Figure 4. The angular and misalignment sensitivity of the proposed structure. (a) Calculated reflectance R map as a function of the incident angle for (a) TE-polarized light and (b) TM-polarized light. (c) Conversion efficiency ($\eta$) map from LP light to RCP light as a function of the incident angle. (d) Linear-to-circular conversion efficiency as a function of the incident angle with fixed wavelength at 1542 nm. (e) Schematic of misalignment between upper and lower grating layers. d denotes the offset between the central axes of the upper and lower grating layers, respectively. (f) Simulation of LP-to-RCP conversion coefficients when offsets d = 0, 50, 100, 150 nm, respectively. The right inset is a magnified view of the square region in the left plot.
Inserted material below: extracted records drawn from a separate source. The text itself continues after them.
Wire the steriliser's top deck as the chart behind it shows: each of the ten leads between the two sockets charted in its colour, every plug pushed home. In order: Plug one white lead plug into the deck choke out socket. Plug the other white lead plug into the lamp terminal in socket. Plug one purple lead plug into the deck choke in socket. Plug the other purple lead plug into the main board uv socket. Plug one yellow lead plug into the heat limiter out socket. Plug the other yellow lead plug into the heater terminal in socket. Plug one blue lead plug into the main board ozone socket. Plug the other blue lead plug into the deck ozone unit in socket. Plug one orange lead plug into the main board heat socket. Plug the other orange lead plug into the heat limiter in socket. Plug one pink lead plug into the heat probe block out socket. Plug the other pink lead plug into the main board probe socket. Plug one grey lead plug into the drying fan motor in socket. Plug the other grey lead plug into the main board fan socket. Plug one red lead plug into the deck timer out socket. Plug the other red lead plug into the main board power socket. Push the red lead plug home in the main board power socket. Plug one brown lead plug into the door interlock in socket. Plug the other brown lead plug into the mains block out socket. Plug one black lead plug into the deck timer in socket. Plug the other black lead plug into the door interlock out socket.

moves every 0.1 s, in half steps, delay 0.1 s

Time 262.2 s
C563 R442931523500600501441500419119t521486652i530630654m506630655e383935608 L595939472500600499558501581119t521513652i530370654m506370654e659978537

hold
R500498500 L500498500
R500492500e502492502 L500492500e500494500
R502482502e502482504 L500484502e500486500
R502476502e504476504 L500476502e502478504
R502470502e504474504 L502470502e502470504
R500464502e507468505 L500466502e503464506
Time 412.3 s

In micro–nano fabrication, overlay errors between different process layers are common, typically ranging from several nanometers to tens of nanometers. To numerically model overlay errors, the effect of misalignment between the upper and lower grating layers on conversion efficiency is calculated. Figure 4e illustrates the lateral offset (d) between the central axes of the gratings within one period. We simulated the reflectance and phase retardation for lateral offsets ranging from 0 to 150 nm and evaluated the corresponding LP-to-RCP conversion efficiency as an example. As shown in Figure 4f, conversion curves of different offsets are almost identical, showing the misalignment-insensitivity of the structure, which significantly reduces fabrication difficulty. This robustness can be understood intuitively from the underlying physics. The proposed structure achieves polarization conversion primarily through two distinct resonant modes separated by a sufficiently large space interval (2 μm), ensuring little near-field influence between each other. The reflectance of each mode depends solely on its respective geometric parameters. The phase difference, meanwhile, stems from both the intrinsic phase response of the resonant modes and the geometric phase introduced by the propagation path difference between them. Crucially, both factors are inherently independent of lateral misalignment between the grating layers. While lateral misalignment robustness is demonstrated, the impact of other fabrication imperfections, such as etch depth variation, sidewall angle, and line-width roughness, constitute an essential area for future investigation as the design progresses towards experimental realization.

3. Conclusions

In summary, we have developed a multifunctional, highly efficient and tunable polarization conversion device. Our design incorporates double-layer gratings that leverage both unidirectional guided resonance (UGR) and guided-mode resonance (GMR). This configuration, combined with a phase-change material, enables flexible control of the phase difference between orthogonal electric field components. This device achieves an impressive conversion efficiency of 99.9% for the transformation from linear to circular polarization with a tunable range of 25 nm (1541.75–1566.75 nm). Additionally, it can also function as a half-wave plate, allowing for the rotation of linear polarization at arbitrary angles. Moreover, the structure can serve as a phase-only compensator with a phase shift range of 1.93$\pi$. The device operates effectively within an incident angle range of 8 to 10.4 degrees. The device can also be adapted for visible or mid-infrared wavelengths by adjusting the geometric parameters accordingly. Owing to its multifunctionality and tunability, this high-efficiency polarization conversion device holds significant promise for integrated optics, with potential applications in quantum communication, optical phased-array radars, and photonic-crystal-based surface-emitting lasers.